Well, the question is whether the President is in a position to know that wasn't an existential threat. If you're the President and ignorant people think it's an existential threat, but you know that it's not an existential threat, you help them understand that it's not an existential threat. And then we move to the next question of whether you would have "threatened the livelihood of 100,000,000 citizens unless they submitted to an unconstitutional mandate that abrogated their right to bodily autonomy? Even after massive concerns from multiple constitutional scholars?"

"Sufficiently damaging to the economy, American lives, and functioning of the government" isn't quite the same as "existential threat" and still justifies much of what happened.

I mean, we could relitigate it, again. Suffice to say, I think it very plausibly justifies some version of the lockdowns that happened in 2020 (plausibly not all; it's hard to really go back mentally, put ourselves in those shoes again, and pin things down), but almost certainly does not justify all of the vaccine mandates that happened (or attempted to happen) in 2021. Thankfully, the Supreme Court agreed that the most egregious one didn't pass muster and several others petered out. Especially because after they failed, the sky did not fall, because it was absolutely nowhere near an existential risk. I don't think you understand how gigantic the gap is between "existential risk", what actually happened, or even your characterization of what the biggest fears were.

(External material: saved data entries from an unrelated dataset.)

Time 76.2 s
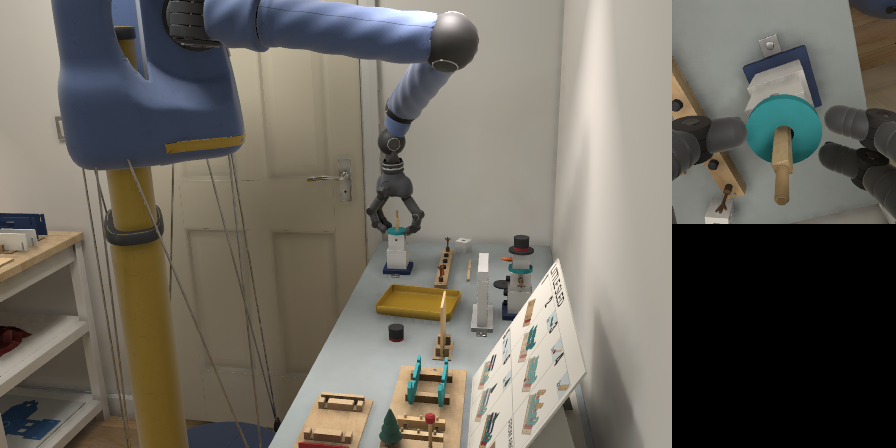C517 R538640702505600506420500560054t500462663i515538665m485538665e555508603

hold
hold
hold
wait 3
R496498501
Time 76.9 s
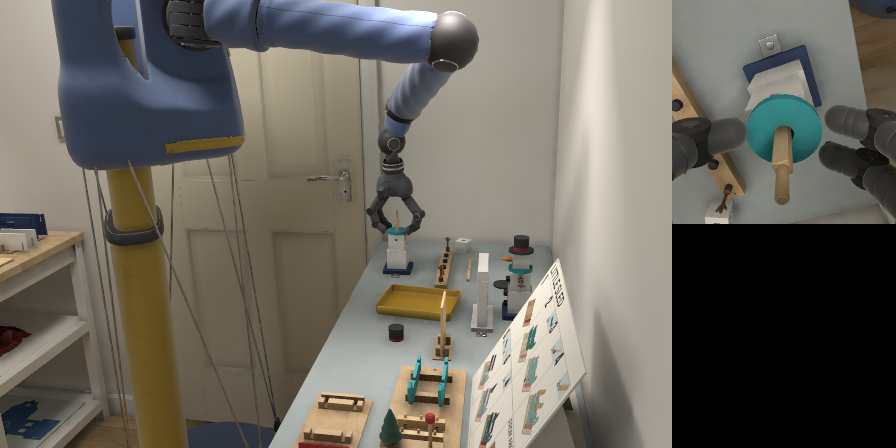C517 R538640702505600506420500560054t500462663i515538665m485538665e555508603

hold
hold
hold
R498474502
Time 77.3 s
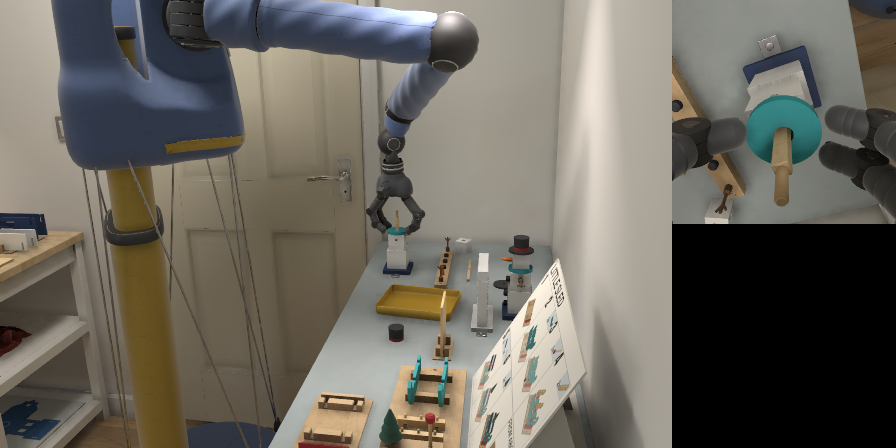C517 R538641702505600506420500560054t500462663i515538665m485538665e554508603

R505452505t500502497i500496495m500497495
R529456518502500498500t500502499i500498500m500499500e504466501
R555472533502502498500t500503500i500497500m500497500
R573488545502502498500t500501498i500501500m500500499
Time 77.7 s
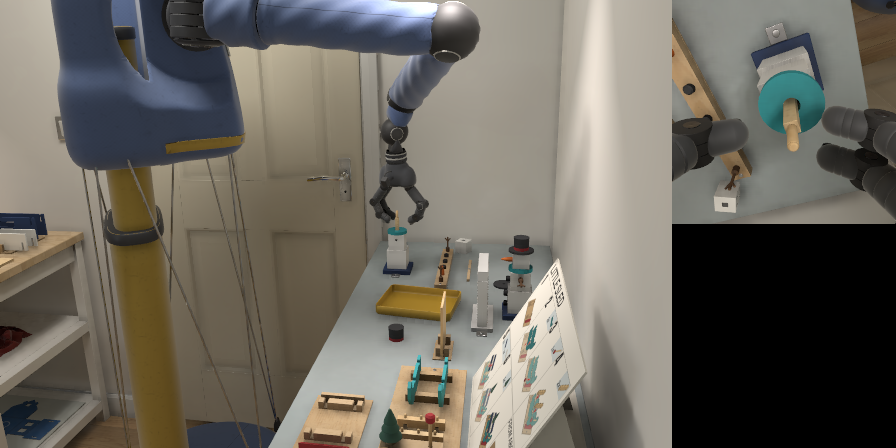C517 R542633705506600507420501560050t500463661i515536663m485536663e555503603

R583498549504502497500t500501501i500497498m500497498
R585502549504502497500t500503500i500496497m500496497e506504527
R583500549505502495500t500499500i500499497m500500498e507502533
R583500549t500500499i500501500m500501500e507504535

Do you think that "Sufficiently damaging to the economy, American lives, and functioning of the government" should have at least justified pushing the FDA further out of the way, streamlining the process more, enabling human challenge trials, and just letting people buy/sell the vaccine based on their personalized needs and the price mechanism? It seems to me that such a path would have been vastly more efficient at addressing your concerns, and it could have been done pretty early in 2020, not in 2021 when the cows were completely and totally out of the barn.